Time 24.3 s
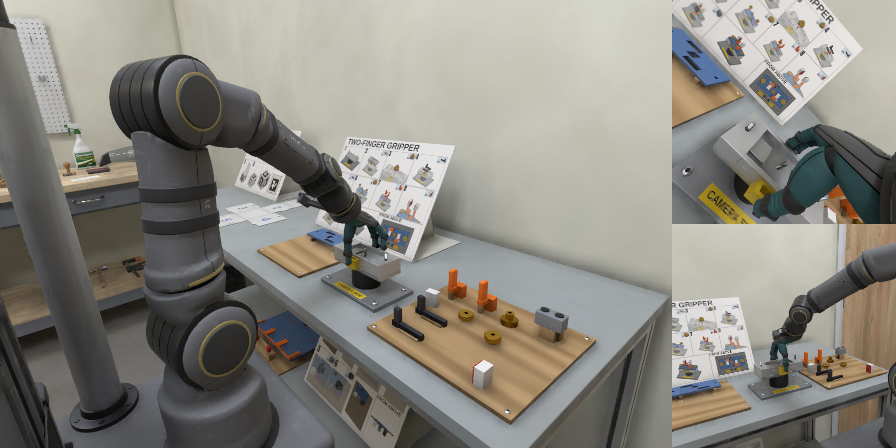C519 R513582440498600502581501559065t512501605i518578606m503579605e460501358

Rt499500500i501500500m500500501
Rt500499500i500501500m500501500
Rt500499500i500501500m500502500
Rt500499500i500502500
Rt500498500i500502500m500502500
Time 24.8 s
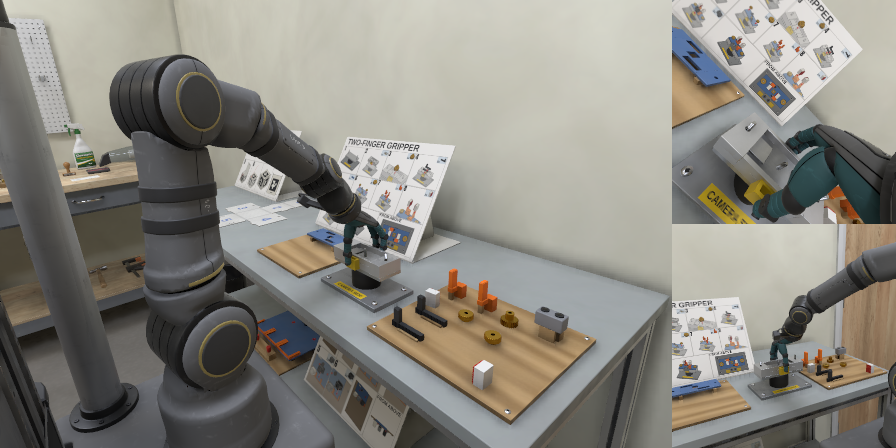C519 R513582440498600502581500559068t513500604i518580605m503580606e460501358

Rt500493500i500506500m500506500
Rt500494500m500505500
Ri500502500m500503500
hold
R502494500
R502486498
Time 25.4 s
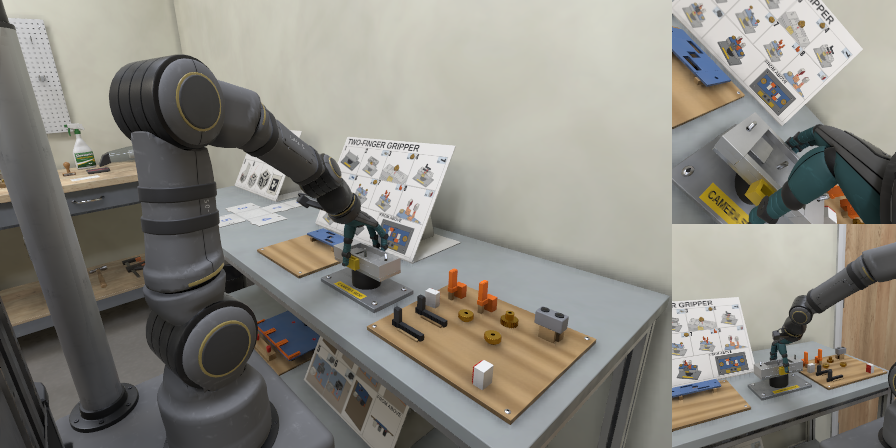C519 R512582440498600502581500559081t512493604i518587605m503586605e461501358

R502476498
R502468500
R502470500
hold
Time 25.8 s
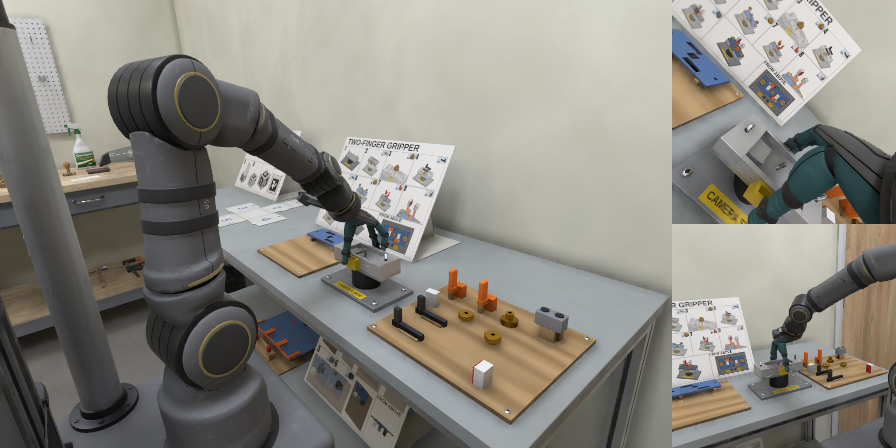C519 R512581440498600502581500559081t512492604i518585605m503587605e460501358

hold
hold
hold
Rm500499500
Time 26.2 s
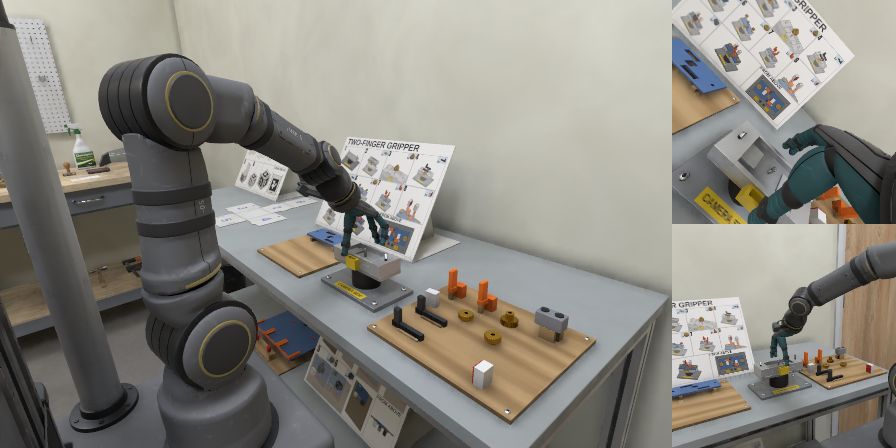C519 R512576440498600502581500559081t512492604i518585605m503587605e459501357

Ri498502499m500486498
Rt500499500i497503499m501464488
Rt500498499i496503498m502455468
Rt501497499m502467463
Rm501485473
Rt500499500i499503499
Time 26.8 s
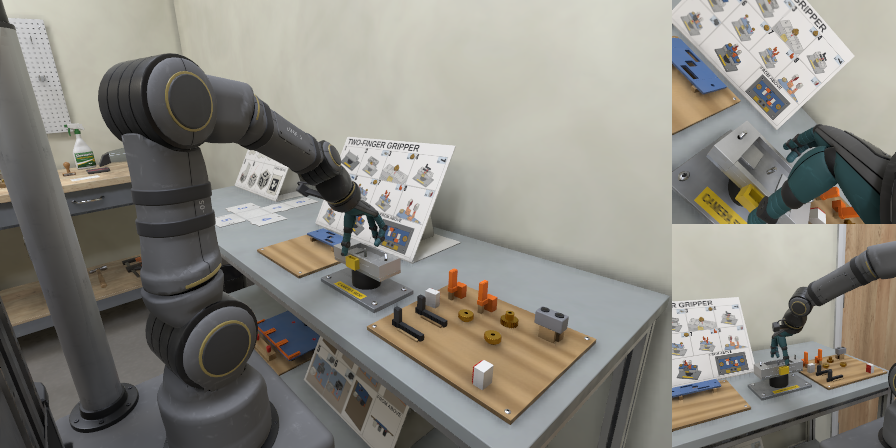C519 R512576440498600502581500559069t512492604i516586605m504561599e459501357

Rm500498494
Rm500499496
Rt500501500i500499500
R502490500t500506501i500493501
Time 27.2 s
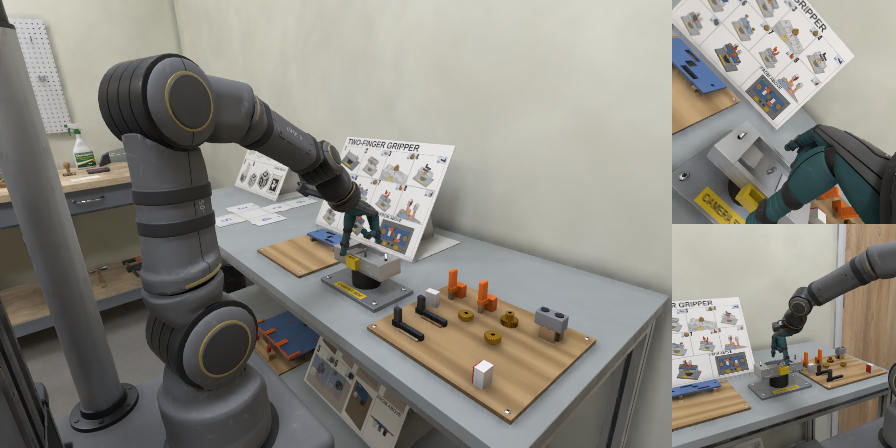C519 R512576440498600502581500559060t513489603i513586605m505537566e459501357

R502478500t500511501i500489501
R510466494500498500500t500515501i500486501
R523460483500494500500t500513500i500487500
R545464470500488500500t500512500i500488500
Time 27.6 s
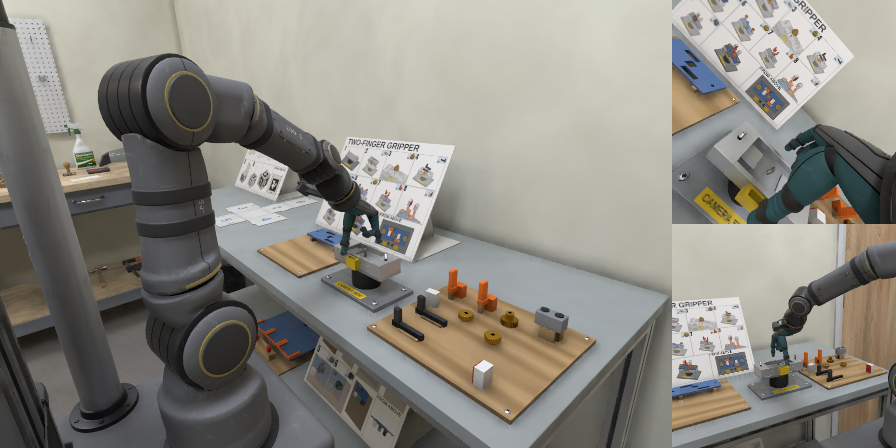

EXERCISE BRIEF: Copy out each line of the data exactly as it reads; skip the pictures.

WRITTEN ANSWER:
Time 24.3 s
C519 R513582440498600502581501559065t512501605i518578606m503579605e460501358

Rt499500500i501500500m500500501
Rt500499500i500501500m500501500
Rt500499500i500501500m500502500
Rt500499500i500502500
Rt500498500i500502500m500502500
Time 24.8 s
C519 R513582440498600502581500559068t513500604i518580605m503580606e460501358

Rt500493500i500506500m500506500
Rt500494500m500505500
Ri500502500m500503500
hold
R502494500
R502486498
Time 25.4 s
C519 R512582440498600502581500559081t512493604i518587605m503586605e461501358

R502476498
R502468500
R502470500
hold
Time 25.8 s
C519 R512581440498600502581500559081t512492604i518585605m503587605e460501358

hold
hold
hold
Rm500499500
Time 26.2 s
C519 R512576440498600502581500559081t512492604i518585605m503587605e459501357

Ri498502499m500486498
Rt500499500i497503499m501464488
Rt500498499i496503498m502455468
Rt501497499m502467463
Rm501485473
Rt500499500i499503499
Time 26.8 s
C519 R512576440498600502581500559069t512492604i516586605m504561599e459501357

Rm500498494
Rm500499496
Rt500501500i500499500
R502490500t500506501i500493501
Time 27.2 s
C519 R512576440498600502581500559060t513489603i513586605m505537566e459501357

R502478500t500511501i500489501
R510466494500498500500t500515501i500486501
R523460483500494500500t500513500i500487500
R545464470500488500500t500512500i500488500
Time 27.6 s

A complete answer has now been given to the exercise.